Он пожал плечами и сказал мне, что на то есть причины высшего порядка, военные причины. Что же касается голода, то никто от голода не умрет, уже приняты меры, чтобы в местностях, занятых американцами, никто не умер с голоду; в доказательство этого он сейчас же даст мне какой-нибудь еды. Все еще продолжая улыбаться и показывая свои замечательные зубы, он повел нас в здание муниципалитета. Там творилось что-то ужасное: люди толкались, кричали и лезли друг на друга, стараясь пробиться к длинному прилавку, установленному в глубине большой и пустой комнаты с белыми стенами. За этим прилавком стояло несколько человек из Фонди со специальными повязками на рукавах; на прилавке были навалены целые горы всяких консервов.
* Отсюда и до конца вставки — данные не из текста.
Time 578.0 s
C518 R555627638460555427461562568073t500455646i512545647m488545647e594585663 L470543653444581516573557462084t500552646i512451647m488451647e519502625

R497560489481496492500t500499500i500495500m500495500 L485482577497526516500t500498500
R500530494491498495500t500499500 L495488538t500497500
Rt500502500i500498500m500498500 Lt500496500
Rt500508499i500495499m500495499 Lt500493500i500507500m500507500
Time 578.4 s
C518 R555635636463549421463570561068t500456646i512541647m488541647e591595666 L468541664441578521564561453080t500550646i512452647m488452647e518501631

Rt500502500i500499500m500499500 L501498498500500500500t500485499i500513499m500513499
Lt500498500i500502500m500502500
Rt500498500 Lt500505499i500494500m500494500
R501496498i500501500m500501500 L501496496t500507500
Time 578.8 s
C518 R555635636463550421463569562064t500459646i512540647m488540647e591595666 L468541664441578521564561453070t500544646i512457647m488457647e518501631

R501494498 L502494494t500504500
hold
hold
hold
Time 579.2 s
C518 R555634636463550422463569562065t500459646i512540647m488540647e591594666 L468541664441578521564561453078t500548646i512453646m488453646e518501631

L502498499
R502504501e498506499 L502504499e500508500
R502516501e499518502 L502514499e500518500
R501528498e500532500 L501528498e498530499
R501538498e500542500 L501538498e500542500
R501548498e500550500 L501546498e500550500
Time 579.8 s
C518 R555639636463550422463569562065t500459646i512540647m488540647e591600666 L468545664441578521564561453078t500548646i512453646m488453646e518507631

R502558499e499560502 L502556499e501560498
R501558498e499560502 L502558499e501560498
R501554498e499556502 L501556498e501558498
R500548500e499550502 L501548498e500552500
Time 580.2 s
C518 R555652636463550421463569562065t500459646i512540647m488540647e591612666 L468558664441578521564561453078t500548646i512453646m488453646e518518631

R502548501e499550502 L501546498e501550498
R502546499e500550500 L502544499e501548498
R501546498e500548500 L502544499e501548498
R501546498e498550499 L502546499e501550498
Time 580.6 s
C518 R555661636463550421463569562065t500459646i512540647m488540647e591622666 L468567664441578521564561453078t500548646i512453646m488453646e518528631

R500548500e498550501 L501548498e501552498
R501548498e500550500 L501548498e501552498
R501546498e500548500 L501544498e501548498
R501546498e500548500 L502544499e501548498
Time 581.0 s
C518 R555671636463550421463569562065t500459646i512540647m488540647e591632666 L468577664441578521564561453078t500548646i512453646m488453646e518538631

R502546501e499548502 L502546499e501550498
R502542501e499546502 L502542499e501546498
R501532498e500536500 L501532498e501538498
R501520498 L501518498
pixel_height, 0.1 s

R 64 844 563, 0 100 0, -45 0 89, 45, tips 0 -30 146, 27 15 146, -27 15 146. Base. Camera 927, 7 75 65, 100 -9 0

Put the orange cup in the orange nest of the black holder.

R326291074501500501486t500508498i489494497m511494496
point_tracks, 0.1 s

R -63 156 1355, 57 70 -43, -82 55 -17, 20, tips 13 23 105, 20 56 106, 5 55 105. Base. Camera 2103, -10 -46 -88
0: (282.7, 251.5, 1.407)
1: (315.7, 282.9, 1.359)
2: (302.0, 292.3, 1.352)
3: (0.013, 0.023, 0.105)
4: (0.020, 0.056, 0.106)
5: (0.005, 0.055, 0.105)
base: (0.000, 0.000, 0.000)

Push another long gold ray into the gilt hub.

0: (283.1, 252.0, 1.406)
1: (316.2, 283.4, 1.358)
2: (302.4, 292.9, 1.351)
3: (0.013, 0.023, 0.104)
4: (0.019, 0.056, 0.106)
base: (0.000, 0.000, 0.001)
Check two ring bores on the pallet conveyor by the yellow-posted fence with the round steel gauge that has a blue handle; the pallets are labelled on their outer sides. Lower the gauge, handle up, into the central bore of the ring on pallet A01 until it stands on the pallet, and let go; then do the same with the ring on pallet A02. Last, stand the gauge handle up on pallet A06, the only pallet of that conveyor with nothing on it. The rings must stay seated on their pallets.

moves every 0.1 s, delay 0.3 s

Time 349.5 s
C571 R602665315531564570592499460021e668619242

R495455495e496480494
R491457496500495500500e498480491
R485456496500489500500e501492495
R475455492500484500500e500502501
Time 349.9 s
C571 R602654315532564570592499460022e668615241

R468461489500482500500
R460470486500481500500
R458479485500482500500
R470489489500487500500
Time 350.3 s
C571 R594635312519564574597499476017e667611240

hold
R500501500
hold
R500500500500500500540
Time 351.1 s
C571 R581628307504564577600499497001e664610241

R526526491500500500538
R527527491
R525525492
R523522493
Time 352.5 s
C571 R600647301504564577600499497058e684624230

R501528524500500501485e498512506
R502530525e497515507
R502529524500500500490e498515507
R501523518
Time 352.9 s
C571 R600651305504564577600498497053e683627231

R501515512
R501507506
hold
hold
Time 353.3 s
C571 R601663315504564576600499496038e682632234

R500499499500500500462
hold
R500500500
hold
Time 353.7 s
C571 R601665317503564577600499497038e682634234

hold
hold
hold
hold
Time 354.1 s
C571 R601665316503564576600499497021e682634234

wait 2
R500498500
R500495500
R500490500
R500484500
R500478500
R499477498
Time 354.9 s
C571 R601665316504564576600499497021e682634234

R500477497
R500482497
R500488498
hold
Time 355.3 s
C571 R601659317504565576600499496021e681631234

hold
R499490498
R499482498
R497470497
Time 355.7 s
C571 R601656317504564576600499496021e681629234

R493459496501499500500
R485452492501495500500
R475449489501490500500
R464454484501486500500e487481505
Итало-американец провел нас до самого прилавка и приказал дать нам много этих консервов. Помню, что он дал нам шесть или семь банок с мясом и овощами, несколько банок рыбных консервов и большую круглую банку, по крайней мере с килограмм весом, джема из слив. Мы положили все эти консервы в чемодан и с трудом протолкались обратно к выходу. Американских военных с машиной уже не было. Офицер попрощался с нами по-военному и тоже ушел.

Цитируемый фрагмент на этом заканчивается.